I'm a genomicist, and I've always joked that my "hypothesis" when starting to analyze a new genome is that interesting new genes are going to be found there. Seriously, I don't know *what* will be interesting in a new genome until I analyze it. I haven't been disappointed yet, though. Typically, to satisfy the pedantic lovers of "hypothesis driven research" we claim in the paper that we sequenced the genome in order to find whatever cool things we found, but in all honesty, the most interesting things are invariably serendipitous and could not have been predicted by any hypothesis or theory.
Jonathan, I understand what you're saying. However, which genome you pick (ie, which taxon you sample, which species, and which individual within that species) or which sample you meta-sequence is a somewhat informed decision. You're not just collecting genomic data willy-nilly, right?
You can't find trends or correlations without, in the first place, having decided what you're looking at, what is within the realm of relevance. Otherwise, you're going to spend your entire career correlating cell number in your dish to eyelid ticks of the birds outside your window.
hear hear! That sums it up.
However, which genome you pick (ie, which taxon you sample, which species, and which individual within that species) or which sample you meta-sequence is a somewhat informed decision. You're not just collecting genomic data willy-nilly, right?

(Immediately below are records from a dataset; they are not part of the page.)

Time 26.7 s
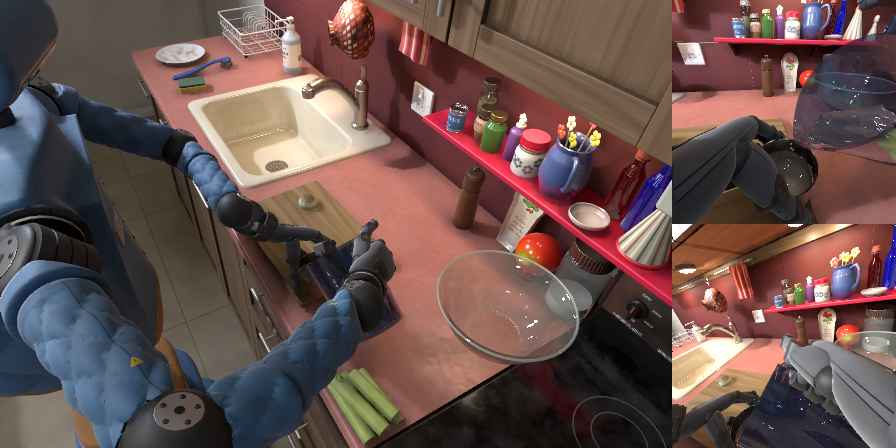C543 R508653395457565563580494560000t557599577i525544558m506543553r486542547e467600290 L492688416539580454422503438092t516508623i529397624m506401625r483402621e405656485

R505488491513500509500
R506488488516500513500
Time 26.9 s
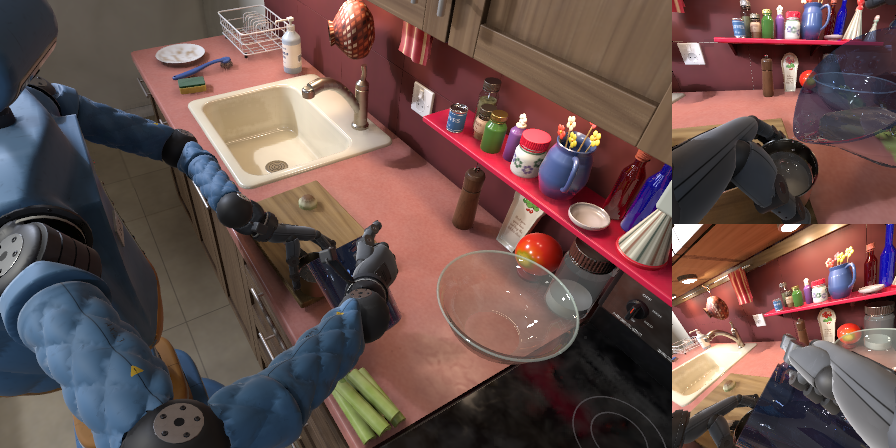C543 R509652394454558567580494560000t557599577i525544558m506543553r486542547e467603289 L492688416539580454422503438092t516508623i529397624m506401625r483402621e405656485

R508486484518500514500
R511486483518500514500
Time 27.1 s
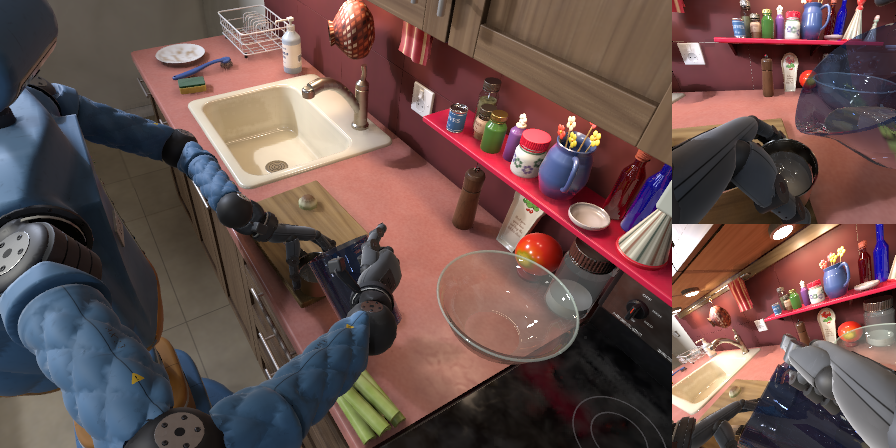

Obviously, every genome sequenced has been done so for a reason. Important crop plants have had their genomes sequenced out of a hope that the sequence will help crop breeders. Pathogens have been sequenced in the hope that this will aid medical research. Model organisms have huge research communities that likewise hope to benefit from the sequence. Evolutionary biologists clamor for more sequences of organisms in parts of the "Tree of Life" that have been neglected so far. Sometimes in this last case people *are* trying to test a pre-defined hypothesis like "Is organism X more closely related to Y or Z?", but in the other cases typically people are just hoping that the genome will yield *something* interesting and open up new paths for future research. As an evolutionary genomicist, I've been involved in both expressly evolutionary projects and served as the "tree guy" on other genome projects.
Interesting read (as well as the comments). Thanks for sharing.
It seems to me that genome papers are becoming repetitive and stale. There are exceptions, like the Pinot Noir genome paper, but most just read like statistics on the back of a baseball card. This is not to say that having a genome is not immensely useful. I am just wondering whether or not genomics/bioinformatics is now entering a phase where it will transform into a more predictive and hypothesis driven science.